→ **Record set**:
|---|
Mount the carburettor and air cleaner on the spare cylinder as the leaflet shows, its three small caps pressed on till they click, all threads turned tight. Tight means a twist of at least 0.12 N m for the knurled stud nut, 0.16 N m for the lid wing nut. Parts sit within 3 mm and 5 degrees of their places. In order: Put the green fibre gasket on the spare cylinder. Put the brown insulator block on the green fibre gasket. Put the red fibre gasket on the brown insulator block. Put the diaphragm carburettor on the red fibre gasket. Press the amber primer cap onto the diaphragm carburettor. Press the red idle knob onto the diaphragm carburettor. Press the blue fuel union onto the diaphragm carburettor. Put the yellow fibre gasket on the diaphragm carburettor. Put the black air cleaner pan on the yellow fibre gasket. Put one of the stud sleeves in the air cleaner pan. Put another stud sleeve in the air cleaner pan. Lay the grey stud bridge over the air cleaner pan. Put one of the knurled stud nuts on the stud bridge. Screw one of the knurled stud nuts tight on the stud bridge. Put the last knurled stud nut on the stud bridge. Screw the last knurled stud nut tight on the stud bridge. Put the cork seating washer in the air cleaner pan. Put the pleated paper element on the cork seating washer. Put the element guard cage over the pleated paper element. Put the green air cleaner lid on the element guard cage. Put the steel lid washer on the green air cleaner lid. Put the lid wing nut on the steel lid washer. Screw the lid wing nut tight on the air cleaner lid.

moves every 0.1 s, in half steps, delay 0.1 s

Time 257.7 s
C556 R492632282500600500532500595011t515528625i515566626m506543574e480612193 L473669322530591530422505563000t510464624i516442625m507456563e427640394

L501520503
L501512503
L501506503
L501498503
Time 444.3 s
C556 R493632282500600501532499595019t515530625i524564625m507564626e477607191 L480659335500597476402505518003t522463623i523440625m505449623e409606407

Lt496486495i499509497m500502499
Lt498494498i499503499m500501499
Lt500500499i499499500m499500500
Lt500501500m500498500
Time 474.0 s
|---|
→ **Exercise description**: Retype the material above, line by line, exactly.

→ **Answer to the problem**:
Mount the carburettor and air cleaner on the spare cylinder as the leaflet shows, its three small caps pressed on till they click, all threads turned tight. Tight means a twist of at least 0.12 N m for the knurled stud nut, 0.16 N m for the lid wing nut. Parts sit within 3 mm and 5 degrees of their places. In order: Put the green fibre gasket on the spare cylinder. Put the brown insulator block on the green fibre gasket. Put the red fibre gasket on the brown insulator block. Put the diaphragm carburettor on the red fibre gasket. Press the amber primer cap onto the diaphragm carburettor. Press the red idle knob onto the diaphragm carburettor. Press the blue fuel union onto the diaphragm carburettor. Put the yellow fibre gasket on the diaphragm carburettor. Put the black air cleaner pan on the yellow fibre gasket. Put one of the stud sleeves in the air cleaner pan. Put another stud sleeve in the air cleaner pan. Lay the grey stud bridge over the air cleaner pan. Put one of the knurled stud nuts on the stud bridge. Screw one of the knurled stud nuts tight on the stud bridge. Put the last knurled stud nut on the stud bridge. Screw the last knurled stud nut tight on the stud bridge. Put the cork seating washer in the air cleaner pan. Put the pleated paper element on the cork seating washer. Put the element guard cage over the pleated paper element. Put the green air cleaner lid on the element guard cage. Put the steel lid washer on the green air cleaner lid. Put the lid wing nut on the steel lid washer. Screw the lid wing nut tight on the air cleaner lid.

moves every 0.1 s, in half steps, delay 0.1 s

Time 257.7 s
C556 R492632282500600500532500595011t515528625i515566626m506543574e480612193 L473669322530591530422505563000t510464624i516442625m507456563e427640394

L501520503
L501512503
L501506503
L501498503
Time 444.3 s
C556 R493632282500600501532499595019t515530625i524564625m507564626e477607191 L480659335500597476402505518003t522463623i523440625m505449623e409606407

Lt496486495i499509497m500502499
Lt498494498i499503499m500501499
Lt500500499i499499500m499500500
Lt500501500m500498500
Time 474.0 s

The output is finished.